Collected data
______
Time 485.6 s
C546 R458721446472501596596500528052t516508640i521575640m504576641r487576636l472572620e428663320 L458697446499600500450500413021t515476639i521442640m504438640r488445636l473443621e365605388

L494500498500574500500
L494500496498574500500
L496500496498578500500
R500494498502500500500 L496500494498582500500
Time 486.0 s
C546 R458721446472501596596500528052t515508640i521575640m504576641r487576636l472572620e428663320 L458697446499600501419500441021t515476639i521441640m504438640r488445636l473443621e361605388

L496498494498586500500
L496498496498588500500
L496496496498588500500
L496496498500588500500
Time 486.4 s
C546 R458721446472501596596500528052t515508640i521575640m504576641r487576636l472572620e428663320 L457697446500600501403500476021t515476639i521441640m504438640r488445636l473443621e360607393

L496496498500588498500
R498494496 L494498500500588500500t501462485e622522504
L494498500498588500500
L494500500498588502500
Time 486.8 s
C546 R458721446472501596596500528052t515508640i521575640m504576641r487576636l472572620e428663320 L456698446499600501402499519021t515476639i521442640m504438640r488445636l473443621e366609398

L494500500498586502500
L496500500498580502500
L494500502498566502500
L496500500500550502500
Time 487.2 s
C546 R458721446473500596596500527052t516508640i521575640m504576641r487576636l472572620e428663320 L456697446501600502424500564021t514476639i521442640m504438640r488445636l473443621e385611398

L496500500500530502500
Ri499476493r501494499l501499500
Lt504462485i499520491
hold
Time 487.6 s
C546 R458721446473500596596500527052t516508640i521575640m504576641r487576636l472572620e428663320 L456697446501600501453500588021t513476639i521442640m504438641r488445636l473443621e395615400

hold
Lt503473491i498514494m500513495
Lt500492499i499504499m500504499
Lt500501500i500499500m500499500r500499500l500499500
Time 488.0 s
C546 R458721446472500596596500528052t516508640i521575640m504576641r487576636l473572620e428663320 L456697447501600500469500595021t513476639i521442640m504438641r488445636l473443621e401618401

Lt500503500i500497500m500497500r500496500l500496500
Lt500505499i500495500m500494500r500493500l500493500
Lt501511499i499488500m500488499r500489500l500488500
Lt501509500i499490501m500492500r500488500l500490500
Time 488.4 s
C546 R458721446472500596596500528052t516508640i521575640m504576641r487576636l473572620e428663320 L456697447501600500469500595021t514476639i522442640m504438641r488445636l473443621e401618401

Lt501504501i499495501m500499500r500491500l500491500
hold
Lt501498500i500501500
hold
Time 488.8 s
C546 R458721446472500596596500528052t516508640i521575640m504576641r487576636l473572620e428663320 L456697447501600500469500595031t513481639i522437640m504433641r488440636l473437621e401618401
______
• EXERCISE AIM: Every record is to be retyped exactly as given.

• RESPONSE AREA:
Time 485.6 s
C546 R458721446472501596596500528052t516508640i521575640m504576641r487576636l472572620e428663320 L458697446499600500450500413021t515476639i521442640m504438640r488445636l473443621e365605388

L494500498500574500500
L494500496498574500500
L496500496498578500500
R500494498502500500500 L496500494498582500500
Time 486.0 s
C546 R458721446472501596596500528052t515508640i521575640m504576641r487576636l472572620e428663320 L458697446499600501419500441021t515476639i521441640m504438640r488445636l473443621e361605388

L496498494498586500500
L496498496498588500500
L496496496498588500500
L496496498500588500500
Time 486.4 s
C546 R458721446472501596596500528052t515508640i521575640m504576641r487576636l472572620e428663320 L457697446500600501403500476021t515476639i521441640m504438640r488445636l473443621e360607393

L496496498500588498500
R498494496 L494498500500588500500t501462485e622522504
L494498500498588500500
L494500500498588502500
Time 486.8 s
C546 R458721446472501596596500528052t515508640i521575640m504576641r487576636l472572620e428663320 L456698446499600501402499519021t515476639i521442640m504438640r488445636l473443621e366609398

L494500500498586502500
L496500500498580502500
L494500502498566502500
L496500500500550502500
Time 487.2 s
C546 R458721446473500596596500527052t516508640i521575640m504576641r487576636l472572620e428663320 L456697446501600502424500564021t514476639i521442640m504438640r488445636l473443621e385611398

L496500500500530502500
Ri499476493r501494499l501499500
Lt504462485i499520491
hold
Time 487.6 s
C546 R458721446473500596596500527052t516508640i521575640m504576641r487576636l472572620e428663320 L456697446501600501453500588021t513476639i521442640m504438641r488445636l473443621e395615400

hold
Lt503473491i498514494m500513495
Lt500492499i499504499m500504499
Lt500501500i500499500m500499500r500499500l500499500
Time 488.0 s
C546 R458721446472500596596500528052t516508640i521575640m504576641r487576636l473572620e428663320 L456697447501600500469500595021t513476639i521442640m504438641r488445636l473443621e401618401

Lt500503500i500497500m500497500r500496500l500496500
Lt500505499i500495500m500494500r500493500l500493500
Lt501511499i499488500m500488499r500489500l500488500
Lt501509500i499490501m500492500r500488500l500490500
Time 488.4 s
C546 R458721446472500596596500528052t516508640i521575640m504576641r487576636l473572620e428663320 L456697447501600500469500595021t514476639i522442640m504438641r488445636l473443621e401618401

Lt501504501i499495501m500499500r500491500l500491500
hold
Lt501498500i500501500
hold
Time 488.8 s
C546 R458721446472500596596500528052t516508640i521575640m504576641r487576636l473572620e428663320 L456697447501600500469500595031t513481639i522437640m504433641r488440636l473437621e401618401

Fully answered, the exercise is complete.